夫婦善哉 織田作之助

カテゴリ:小説・文芸 本の著者:

時代は大正から昭和にかけての大阪です。しっかりものの蝶子は貧乏な天ぷら屋の娘として生まれました。17歳で芸者になり明るくお転婆な性格から大変人気のある芸者になりました。そこに安化粧問屋の若旦那で妻子持ちの維康柳吉が現れて、出会って三月で良い仲になり、柳吉が東京に集金へ行くのを機に駆け落ちをした芸者蝶子と若旦那、維康柳吉の関係を描いた短編小説です。

駆け落ちした男と女の、他人には窺い知れない仲を「斬新な文体」で描いているため、流し読みをした程度では文章が頭に入ってこず、ゆっくりと時間をかけて丁寧に読みました。最初こそ意味は分からなかったもの、読み続けるにつれ著者、織田作之助の独特な魅力に引き込まれていきました。

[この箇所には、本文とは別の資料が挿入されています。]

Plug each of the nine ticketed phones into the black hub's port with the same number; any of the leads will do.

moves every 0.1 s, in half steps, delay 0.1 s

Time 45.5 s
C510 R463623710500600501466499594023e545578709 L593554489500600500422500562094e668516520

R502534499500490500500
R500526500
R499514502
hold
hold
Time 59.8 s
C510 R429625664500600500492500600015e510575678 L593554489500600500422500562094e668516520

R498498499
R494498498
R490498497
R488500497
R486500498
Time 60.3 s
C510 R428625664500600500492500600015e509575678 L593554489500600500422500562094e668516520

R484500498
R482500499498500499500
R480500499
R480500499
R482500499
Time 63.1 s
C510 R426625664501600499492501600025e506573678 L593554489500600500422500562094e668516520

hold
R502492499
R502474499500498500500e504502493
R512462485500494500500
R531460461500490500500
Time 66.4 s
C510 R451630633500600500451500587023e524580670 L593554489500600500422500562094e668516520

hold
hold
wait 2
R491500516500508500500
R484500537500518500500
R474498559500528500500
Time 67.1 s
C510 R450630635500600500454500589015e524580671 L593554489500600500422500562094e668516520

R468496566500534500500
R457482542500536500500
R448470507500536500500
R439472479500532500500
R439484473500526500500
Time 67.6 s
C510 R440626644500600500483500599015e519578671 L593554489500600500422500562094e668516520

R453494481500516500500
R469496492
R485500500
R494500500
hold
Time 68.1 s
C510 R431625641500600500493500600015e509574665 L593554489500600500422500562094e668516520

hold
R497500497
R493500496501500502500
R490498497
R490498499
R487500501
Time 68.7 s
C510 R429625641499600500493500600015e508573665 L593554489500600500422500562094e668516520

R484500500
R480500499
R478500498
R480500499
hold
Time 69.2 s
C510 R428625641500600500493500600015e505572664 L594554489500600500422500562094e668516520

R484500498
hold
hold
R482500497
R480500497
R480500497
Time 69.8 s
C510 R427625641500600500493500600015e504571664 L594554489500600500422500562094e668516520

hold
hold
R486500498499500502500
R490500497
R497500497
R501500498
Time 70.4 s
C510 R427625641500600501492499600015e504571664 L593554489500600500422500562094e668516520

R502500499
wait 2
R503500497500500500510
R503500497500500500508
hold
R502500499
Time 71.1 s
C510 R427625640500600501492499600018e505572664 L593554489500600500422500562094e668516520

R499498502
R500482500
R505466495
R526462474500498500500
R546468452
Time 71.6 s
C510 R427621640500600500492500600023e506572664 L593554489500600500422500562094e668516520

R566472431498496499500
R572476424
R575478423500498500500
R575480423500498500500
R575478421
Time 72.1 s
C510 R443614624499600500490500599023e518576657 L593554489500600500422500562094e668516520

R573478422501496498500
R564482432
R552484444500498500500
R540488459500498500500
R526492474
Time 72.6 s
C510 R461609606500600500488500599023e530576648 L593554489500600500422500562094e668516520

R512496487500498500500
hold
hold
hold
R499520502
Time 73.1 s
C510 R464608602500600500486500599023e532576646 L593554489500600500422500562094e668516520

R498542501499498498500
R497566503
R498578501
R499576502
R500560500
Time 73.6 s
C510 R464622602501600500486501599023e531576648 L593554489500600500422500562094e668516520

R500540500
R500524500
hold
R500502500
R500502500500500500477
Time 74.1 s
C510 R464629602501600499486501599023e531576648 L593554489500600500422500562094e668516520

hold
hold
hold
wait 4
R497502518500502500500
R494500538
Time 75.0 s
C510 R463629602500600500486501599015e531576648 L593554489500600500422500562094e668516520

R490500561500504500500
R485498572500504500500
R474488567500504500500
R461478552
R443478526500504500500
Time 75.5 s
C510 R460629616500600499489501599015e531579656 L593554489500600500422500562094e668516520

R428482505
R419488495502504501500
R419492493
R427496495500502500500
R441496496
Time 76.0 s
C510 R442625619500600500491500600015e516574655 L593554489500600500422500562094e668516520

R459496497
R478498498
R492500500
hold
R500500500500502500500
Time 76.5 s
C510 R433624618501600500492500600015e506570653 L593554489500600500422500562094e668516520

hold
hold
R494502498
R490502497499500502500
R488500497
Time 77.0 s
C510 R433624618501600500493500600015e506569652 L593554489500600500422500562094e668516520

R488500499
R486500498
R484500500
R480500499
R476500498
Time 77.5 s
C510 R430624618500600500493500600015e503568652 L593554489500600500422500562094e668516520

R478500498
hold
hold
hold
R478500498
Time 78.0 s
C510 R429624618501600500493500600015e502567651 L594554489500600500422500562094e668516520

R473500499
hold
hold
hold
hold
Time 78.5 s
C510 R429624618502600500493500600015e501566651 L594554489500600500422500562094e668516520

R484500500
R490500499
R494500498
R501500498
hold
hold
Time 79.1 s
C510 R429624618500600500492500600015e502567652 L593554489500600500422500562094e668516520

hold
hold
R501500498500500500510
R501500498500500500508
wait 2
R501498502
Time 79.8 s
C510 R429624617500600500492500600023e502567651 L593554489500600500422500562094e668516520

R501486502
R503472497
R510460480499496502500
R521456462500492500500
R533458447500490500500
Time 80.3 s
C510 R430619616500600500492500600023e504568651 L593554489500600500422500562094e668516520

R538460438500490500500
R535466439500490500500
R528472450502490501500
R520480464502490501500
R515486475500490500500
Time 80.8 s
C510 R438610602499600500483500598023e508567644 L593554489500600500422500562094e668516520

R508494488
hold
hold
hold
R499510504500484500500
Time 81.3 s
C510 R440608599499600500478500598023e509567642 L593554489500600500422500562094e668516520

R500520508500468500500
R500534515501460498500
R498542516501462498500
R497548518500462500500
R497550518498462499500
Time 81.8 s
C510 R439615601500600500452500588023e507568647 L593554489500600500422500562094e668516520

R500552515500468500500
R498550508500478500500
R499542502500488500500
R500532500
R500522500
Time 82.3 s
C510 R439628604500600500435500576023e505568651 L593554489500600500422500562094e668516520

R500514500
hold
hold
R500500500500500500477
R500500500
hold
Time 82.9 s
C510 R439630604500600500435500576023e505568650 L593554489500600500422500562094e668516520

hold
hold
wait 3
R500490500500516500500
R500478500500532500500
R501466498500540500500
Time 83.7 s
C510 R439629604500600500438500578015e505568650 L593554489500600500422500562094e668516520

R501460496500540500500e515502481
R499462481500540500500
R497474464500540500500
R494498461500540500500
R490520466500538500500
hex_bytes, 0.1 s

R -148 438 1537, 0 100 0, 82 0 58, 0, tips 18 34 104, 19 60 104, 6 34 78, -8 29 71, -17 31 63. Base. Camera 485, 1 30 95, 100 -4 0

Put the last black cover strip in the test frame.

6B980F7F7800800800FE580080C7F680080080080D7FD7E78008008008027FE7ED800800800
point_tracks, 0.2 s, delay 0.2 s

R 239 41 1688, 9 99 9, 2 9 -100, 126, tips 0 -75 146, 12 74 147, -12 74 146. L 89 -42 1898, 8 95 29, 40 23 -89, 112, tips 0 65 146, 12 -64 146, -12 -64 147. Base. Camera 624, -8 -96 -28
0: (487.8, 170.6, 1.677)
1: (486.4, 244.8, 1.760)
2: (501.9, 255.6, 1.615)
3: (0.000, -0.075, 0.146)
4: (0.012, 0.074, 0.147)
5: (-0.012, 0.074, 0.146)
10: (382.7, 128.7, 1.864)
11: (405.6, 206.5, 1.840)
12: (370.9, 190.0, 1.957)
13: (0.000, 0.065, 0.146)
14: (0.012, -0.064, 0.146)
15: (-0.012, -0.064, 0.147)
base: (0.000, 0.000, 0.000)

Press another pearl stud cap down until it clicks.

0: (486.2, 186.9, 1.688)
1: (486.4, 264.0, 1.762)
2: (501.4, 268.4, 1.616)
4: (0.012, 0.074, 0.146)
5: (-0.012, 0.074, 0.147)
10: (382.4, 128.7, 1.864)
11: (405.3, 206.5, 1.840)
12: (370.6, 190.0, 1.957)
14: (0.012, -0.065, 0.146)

きれいにまとめられた物語というよりは、ダメな男と男勝りな女が下町特有のごてごてした大阪を背景にあまりにも生活観溢れるお話ですが、次々と商売を試みても、維康柳吉が全ての商売を台無しにし、それを蝶子が立て直していくも商売が続かず維康柳吉に対して苛立ちを感じても彼から離れられない蝶子。意志の弱い夫を、気の強い女房がささえて押し上げて行くという典型的な大阪夫婦の様が、文章を通してありありと浮かんでくるのです。

もちろん大正時代でも今でも、こんな彼のような存在は「ダメンズ」と呼ばれる部類になるし、歓迎できるものではありませんが、一途に愛している人だからこそ、ダメだと思っても離れられない蝶子の気持ちがしっかりと伝わってきます。とはいえ、読み続けるうちに織田作之助をどうしても受け入れられない気持ちになりましたが、更にその気持ちを強くしたシーンが、蝶子がガス自殺未遂をする場面です。自殺未遂をするほど悩む男と居て彼女は幸せになれないじゃないかとヤキモキしていた気持ちが、報われる時が来ます。

維康柳吉の父が無くなり、一月ほど姿をくらました彼が、ひょうひょうと蝶子の元へ戻ってきます。そして、蝶子を法善寺境内の「めをとぜんざい」へ誘い、二人で仲良くぜんざいをすすったのです。その時、「ああこの二人は、これからもこうして生活を続けていくんだな。」と思いました。これが他人から見て苦労をしている出来事もこの二人にとって当たり前の日常なのだと。生活のどうしようもなさをこうもリアルで感情移入できる作品を生み出せる織田作之助に感服します。

年を重ねるごとに違った見え方になるのは、私も人生の経験を重ねて苦労を知ったからでしょうか。何度読んでも面白い夫婦善哉は名作です。